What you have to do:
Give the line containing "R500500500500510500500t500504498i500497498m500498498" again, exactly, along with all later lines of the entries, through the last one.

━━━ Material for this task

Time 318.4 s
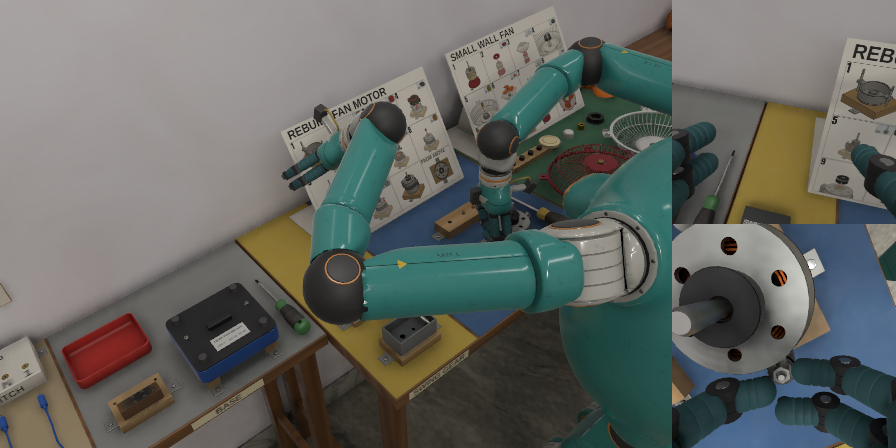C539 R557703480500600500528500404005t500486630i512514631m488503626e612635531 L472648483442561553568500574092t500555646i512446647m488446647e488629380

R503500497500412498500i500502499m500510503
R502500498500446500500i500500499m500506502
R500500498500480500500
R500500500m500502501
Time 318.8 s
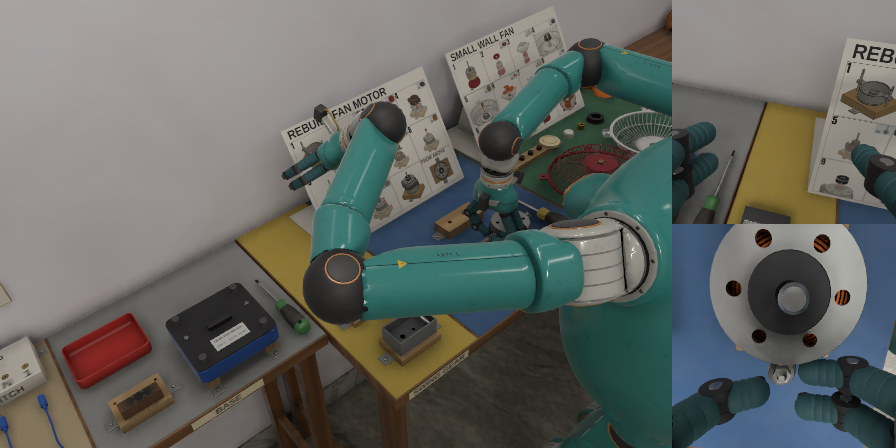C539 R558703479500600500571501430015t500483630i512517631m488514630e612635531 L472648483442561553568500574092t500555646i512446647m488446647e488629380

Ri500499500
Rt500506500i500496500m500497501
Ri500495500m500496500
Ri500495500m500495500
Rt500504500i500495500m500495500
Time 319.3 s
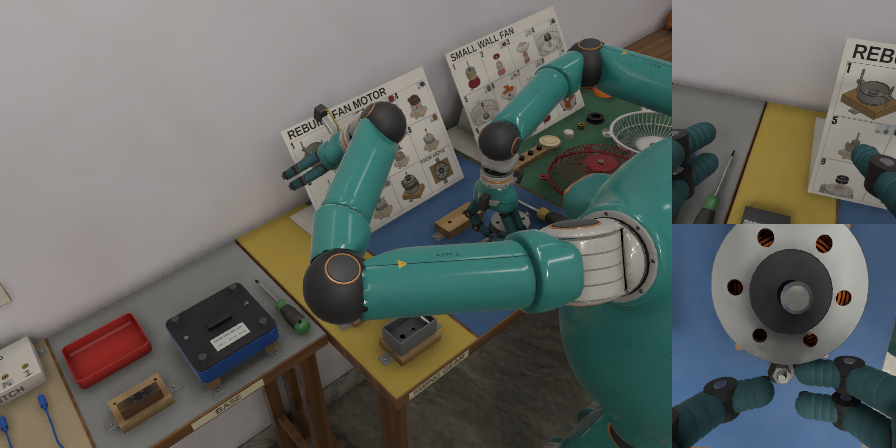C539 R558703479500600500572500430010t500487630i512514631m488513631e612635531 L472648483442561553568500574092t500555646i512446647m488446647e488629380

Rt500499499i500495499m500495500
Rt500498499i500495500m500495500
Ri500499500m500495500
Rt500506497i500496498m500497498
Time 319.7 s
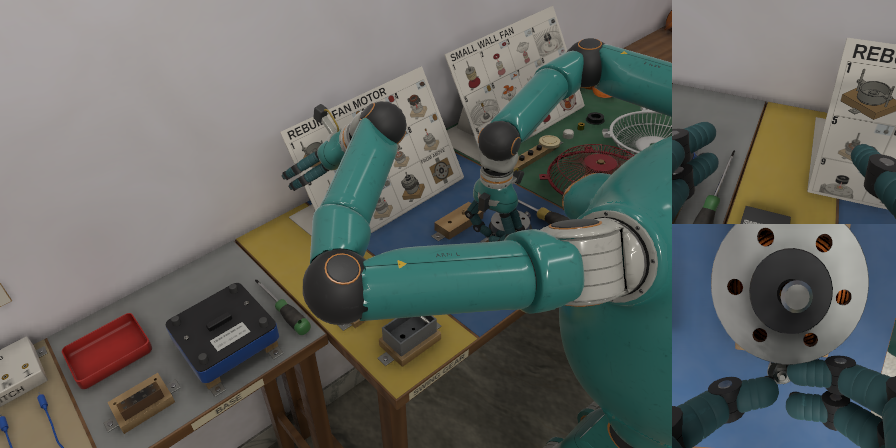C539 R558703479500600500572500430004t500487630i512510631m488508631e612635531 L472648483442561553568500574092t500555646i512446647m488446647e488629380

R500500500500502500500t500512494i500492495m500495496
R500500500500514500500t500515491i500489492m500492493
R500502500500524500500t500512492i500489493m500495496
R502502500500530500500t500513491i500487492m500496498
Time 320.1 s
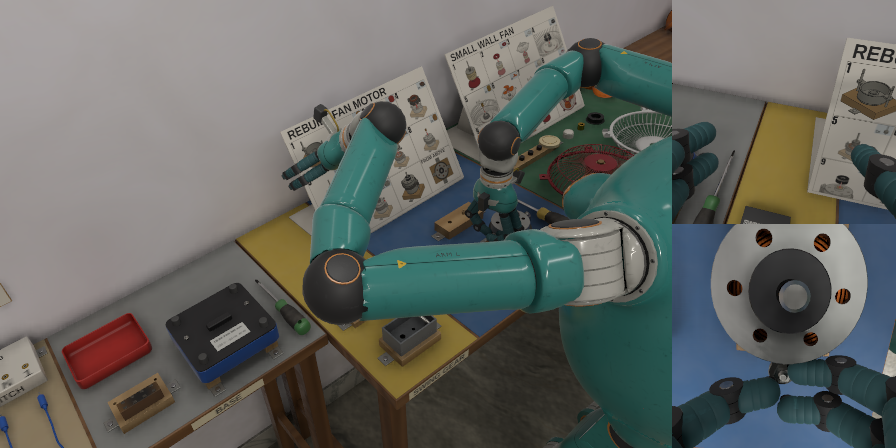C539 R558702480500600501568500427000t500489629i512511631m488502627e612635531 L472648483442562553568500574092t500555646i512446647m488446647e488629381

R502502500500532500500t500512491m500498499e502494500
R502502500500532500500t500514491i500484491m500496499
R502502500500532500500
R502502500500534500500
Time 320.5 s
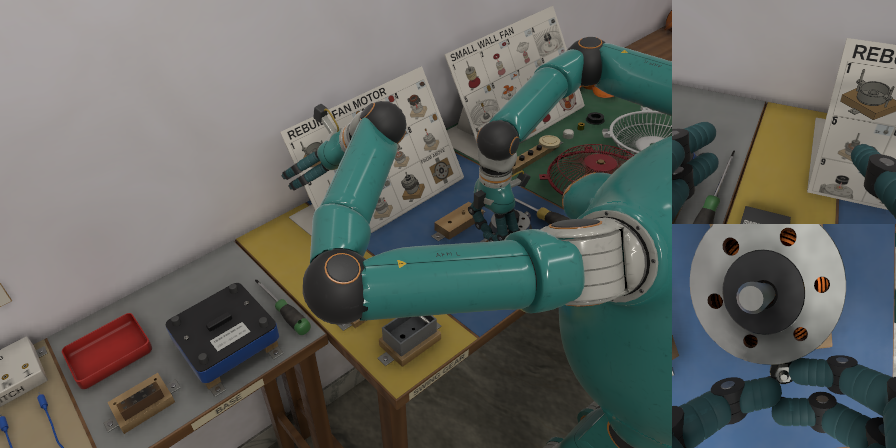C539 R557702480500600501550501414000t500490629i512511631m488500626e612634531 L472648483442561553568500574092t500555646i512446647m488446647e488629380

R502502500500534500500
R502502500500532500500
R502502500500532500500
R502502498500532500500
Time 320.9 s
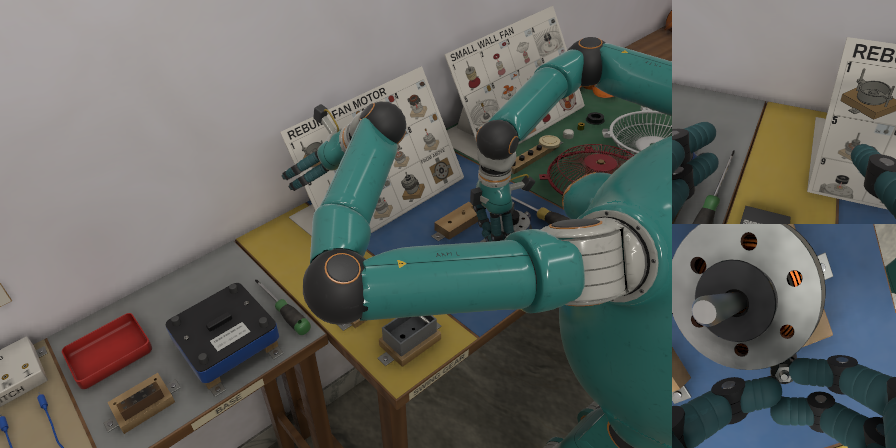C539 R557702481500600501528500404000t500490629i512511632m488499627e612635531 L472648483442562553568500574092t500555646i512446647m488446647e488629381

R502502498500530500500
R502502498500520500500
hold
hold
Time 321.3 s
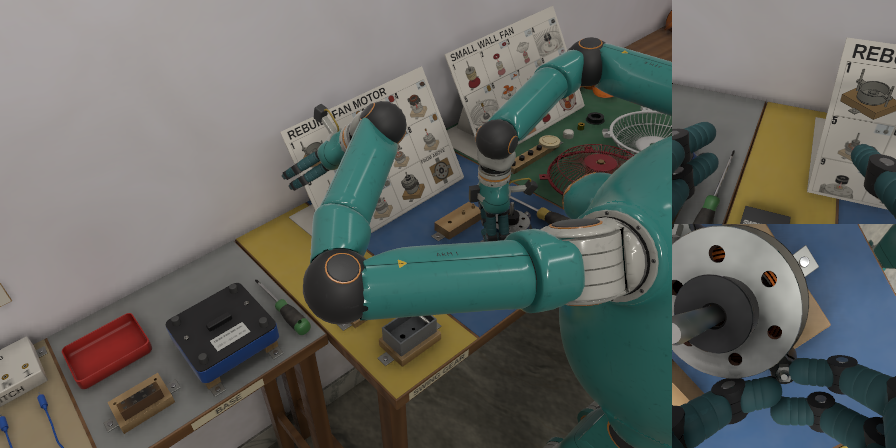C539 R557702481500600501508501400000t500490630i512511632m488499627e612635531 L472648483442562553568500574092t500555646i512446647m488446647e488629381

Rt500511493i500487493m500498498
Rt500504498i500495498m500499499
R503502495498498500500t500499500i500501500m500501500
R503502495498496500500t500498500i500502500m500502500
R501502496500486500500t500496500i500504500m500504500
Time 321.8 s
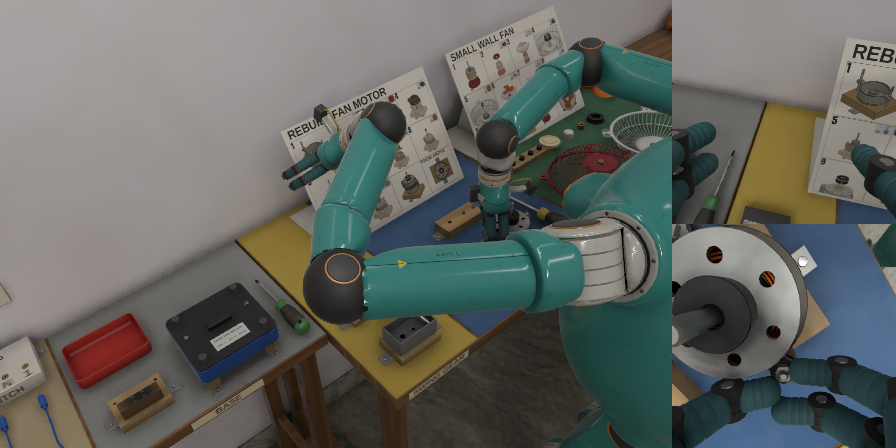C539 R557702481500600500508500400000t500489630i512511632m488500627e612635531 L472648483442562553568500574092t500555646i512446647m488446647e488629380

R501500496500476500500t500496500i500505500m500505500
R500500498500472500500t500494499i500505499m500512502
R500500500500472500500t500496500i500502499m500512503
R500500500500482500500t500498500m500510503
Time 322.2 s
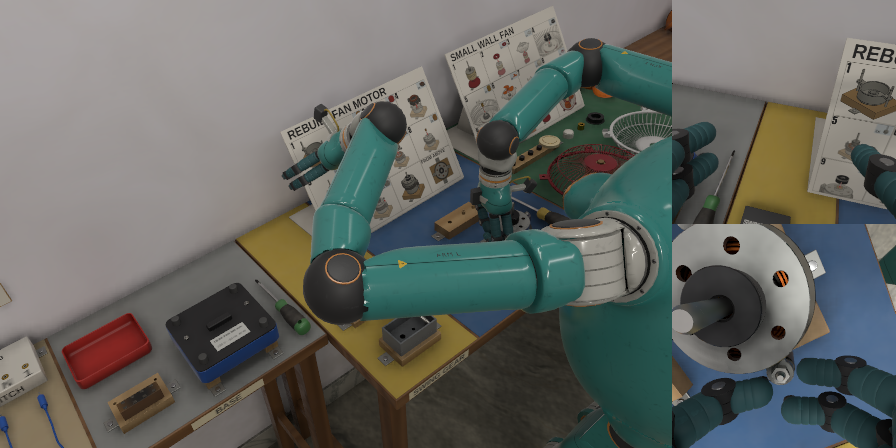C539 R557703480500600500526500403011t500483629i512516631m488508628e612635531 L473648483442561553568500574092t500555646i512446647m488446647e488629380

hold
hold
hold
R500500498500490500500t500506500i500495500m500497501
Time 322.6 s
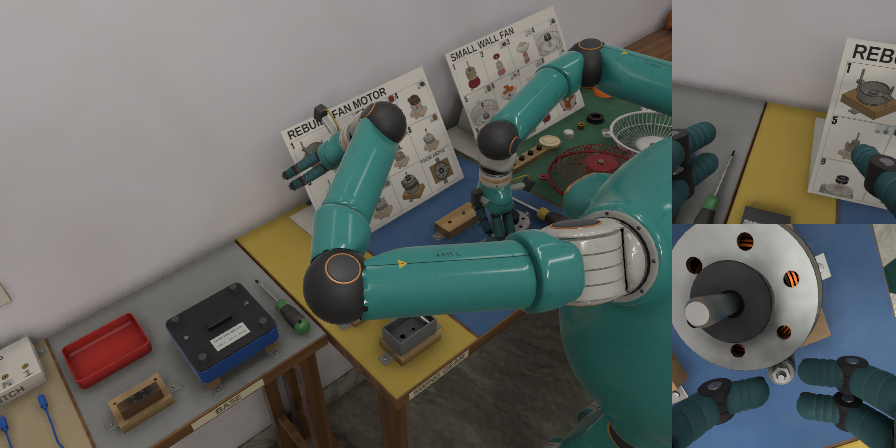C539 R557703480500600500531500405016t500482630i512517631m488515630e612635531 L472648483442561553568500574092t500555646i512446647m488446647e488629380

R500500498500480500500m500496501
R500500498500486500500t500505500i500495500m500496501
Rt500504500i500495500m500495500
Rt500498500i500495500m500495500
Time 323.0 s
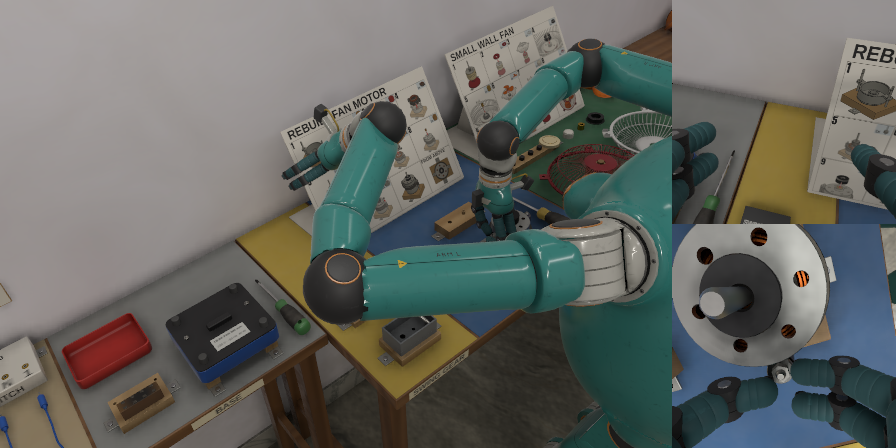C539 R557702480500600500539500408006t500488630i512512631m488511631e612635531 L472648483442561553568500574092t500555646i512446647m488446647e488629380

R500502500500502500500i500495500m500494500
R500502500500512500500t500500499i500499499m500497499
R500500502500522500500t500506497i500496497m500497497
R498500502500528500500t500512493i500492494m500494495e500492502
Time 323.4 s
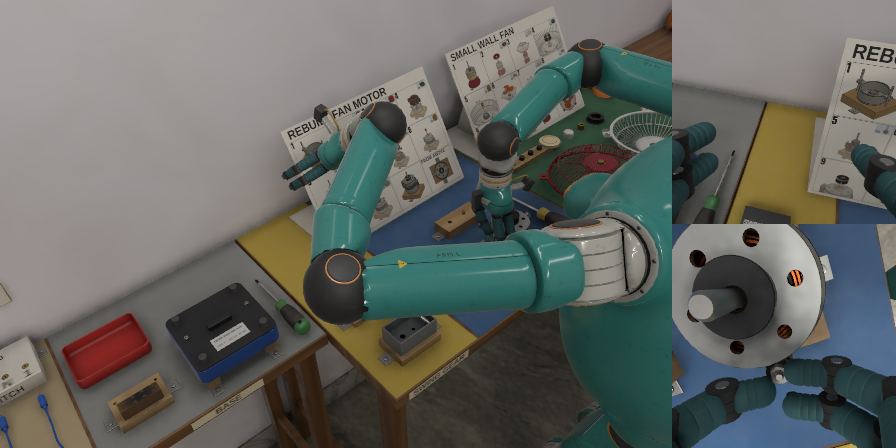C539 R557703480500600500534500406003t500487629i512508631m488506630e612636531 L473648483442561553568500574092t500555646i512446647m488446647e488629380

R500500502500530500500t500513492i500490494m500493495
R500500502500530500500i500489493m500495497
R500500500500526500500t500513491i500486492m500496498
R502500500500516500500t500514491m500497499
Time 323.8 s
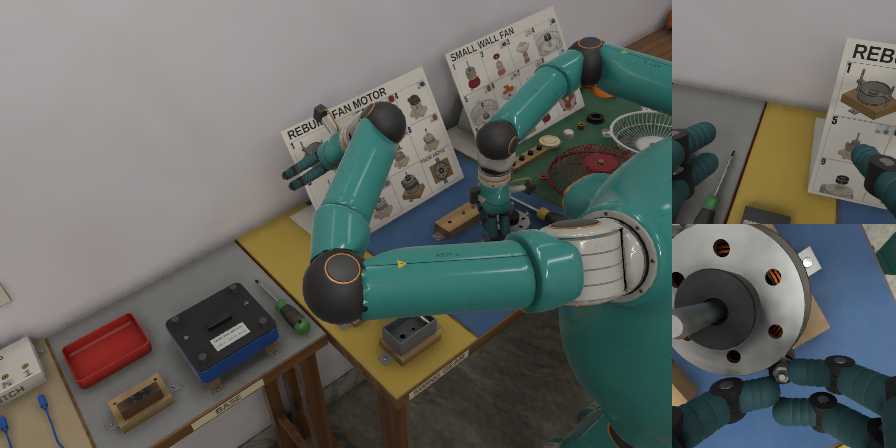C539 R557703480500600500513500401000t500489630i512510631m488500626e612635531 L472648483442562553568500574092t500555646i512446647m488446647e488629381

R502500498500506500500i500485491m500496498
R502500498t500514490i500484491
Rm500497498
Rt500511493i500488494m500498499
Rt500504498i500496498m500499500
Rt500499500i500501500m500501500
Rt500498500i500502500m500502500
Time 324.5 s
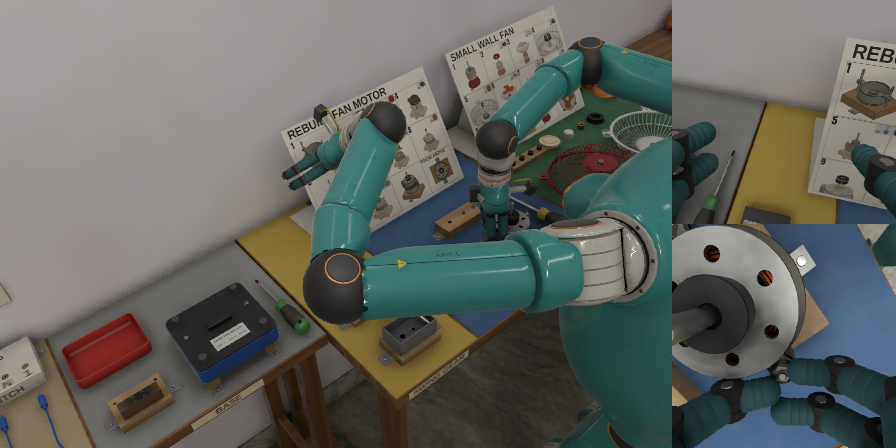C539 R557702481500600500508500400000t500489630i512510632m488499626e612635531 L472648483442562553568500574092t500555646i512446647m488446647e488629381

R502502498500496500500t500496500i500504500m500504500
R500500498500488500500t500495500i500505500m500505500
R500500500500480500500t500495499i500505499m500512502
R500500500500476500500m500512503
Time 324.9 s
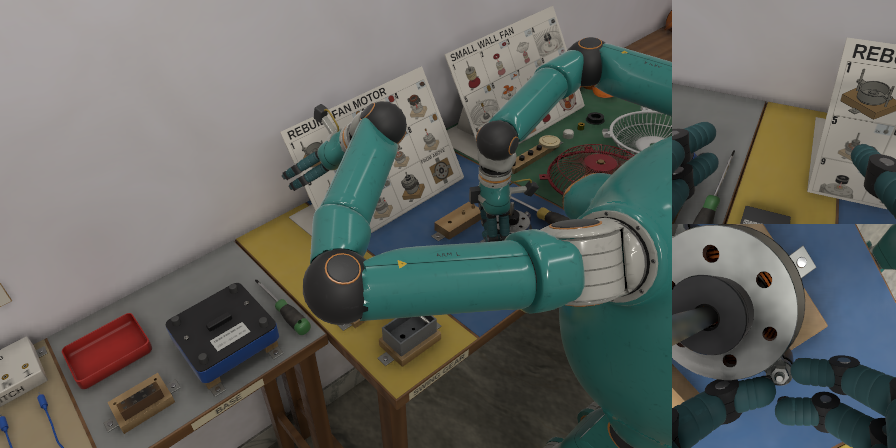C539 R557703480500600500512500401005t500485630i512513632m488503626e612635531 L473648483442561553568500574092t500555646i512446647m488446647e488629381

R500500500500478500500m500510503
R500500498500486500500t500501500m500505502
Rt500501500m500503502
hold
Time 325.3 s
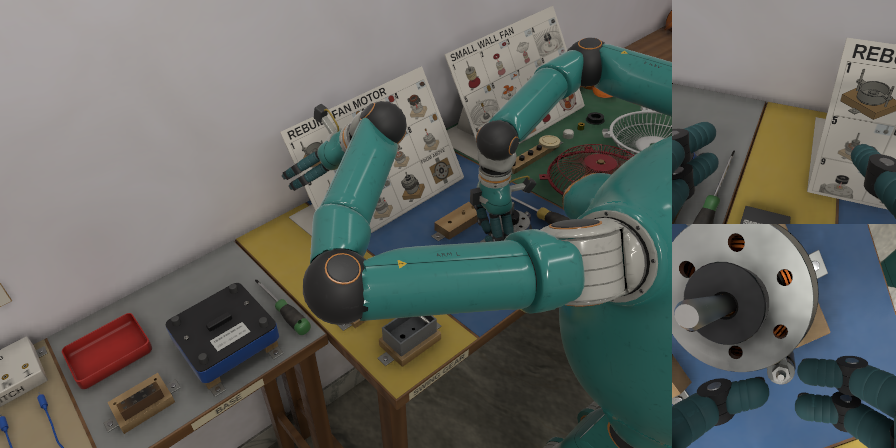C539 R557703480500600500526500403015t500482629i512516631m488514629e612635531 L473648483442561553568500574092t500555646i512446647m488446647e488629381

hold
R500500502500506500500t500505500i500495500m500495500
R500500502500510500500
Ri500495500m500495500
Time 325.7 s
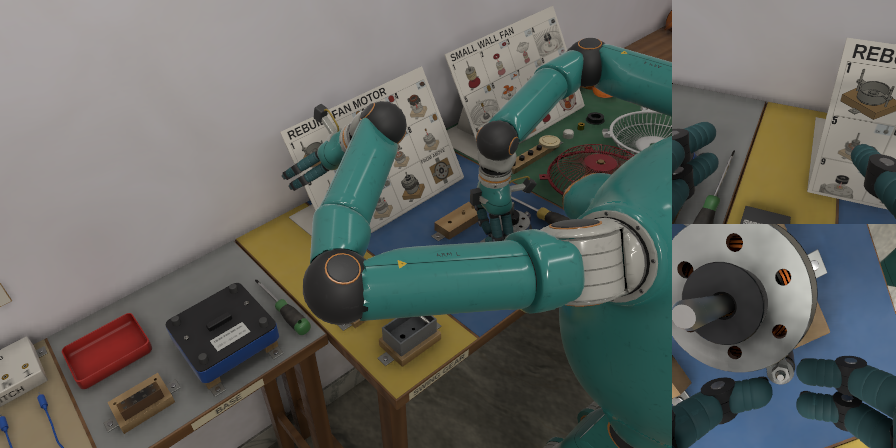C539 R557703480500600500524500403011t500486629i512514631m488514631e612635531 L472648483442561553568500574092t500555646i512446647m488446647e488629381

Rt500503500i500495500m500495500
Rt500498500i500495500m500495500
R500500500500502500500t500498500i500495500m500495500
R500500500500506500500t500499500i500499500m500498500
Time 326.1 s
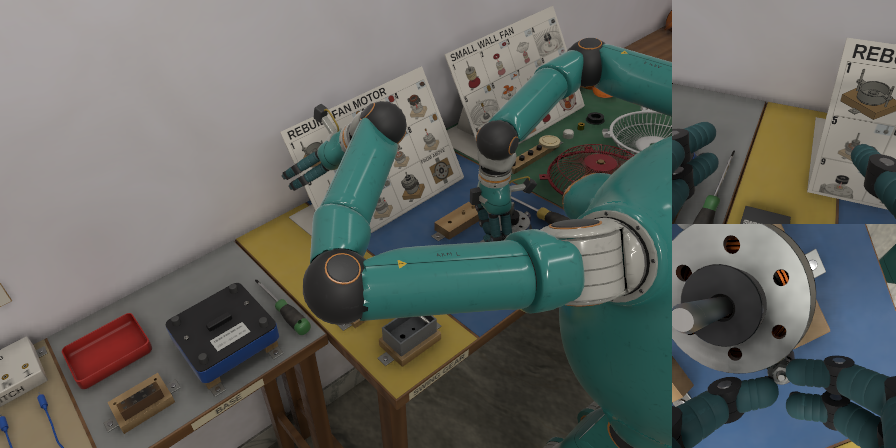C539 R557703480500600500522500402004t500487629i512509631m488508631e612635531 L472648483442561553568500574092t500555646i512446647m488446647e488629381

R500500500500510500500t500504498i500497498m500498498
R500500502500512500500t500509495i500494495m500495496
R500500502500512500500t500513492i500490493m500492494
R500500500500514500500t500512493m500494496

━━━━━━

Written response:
R500500500500510500500t500504498i500497498m500498498
R500500502500512500500t500509495i500494495m500495496
R500500502500512500500t500513492i500490493m500492494
R500500500500514500500t500512493m500494496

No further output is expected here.